Her last bed was in the hospital, but the Gauguin posters she loved and the photographs of my family everywhere are enough to break anyone. But there’s no time for this. Within hours I’m watching my mother stand with the other immediate bereaved, enacting the custom of having their shirts cut with a blade.

That they wear those sadly nicked shirts for every day of the shiva, the week-long Jewish custom of sitting mourning, only enhances my impression this all is an endless sentence of undeserved punishment, that time is on a hideously repetitive loop.

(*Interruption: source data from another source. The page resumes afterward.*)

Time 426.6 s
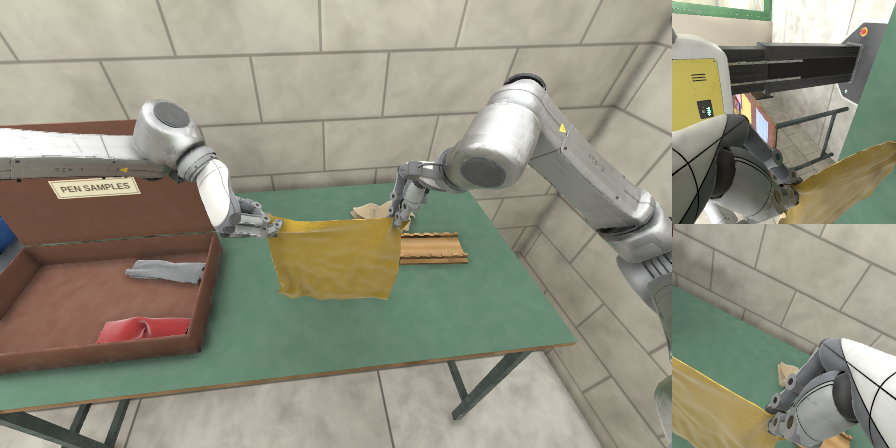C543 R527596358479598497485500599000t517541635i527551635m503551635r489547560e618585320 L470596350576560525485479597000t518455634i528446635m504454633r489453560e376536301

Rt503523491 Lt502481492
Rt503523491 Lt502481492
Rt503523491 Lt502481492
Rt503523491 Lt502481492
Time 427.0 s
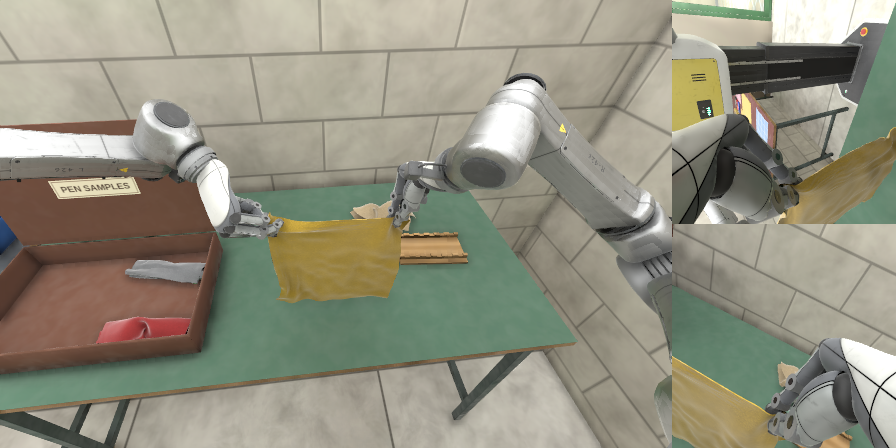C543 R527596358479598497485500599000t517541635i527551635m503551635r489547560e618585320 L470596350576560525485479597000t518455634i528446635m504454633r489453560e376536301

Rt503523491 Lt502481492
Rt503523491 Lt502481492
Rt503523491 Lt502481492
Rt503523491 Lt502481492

We are machines of social custom, greeting those who come to tell us what we already knew—how wonderful she was, how much she’ll be missed. Ceaselessly energetic even late into her sixties, she played basketball until weeks before her death, so there’s the local basketball coach, flushed and upset. A fleet of local librarians arrives to marvel at her ravenous appetite for and absorption of world literature. There are many as ashen and bereft as we, all of us who knew her; and there were distant family, polite co-workers, high school acquaintances. Hundreds upon hundreds come.  

Awash in ritual and responsibility, the immediate aftermath of death becomes a series of obligations and forced situations, meant to cut through, or at least distract from, the numb and searing emptiness of loss. For us, anecdotes—about her and her sayings and doings, even about our various ordeals in getting to the funeral—become a canon of bittersweet memory, the only way to break the terrible hush.  

We all remember: whenever utter quiet intervened, in those tiny moments where, apparently unbidden, every conversation stills, that she used to playfully whisper, “Ezeh sheket…”

What quiet.

Irin Carmon ’05, a literature concentrator living in Quincy House, is an associate magazine editor. She dedicates this endpaper to the memory of Rachel Avissara, 1933-2003.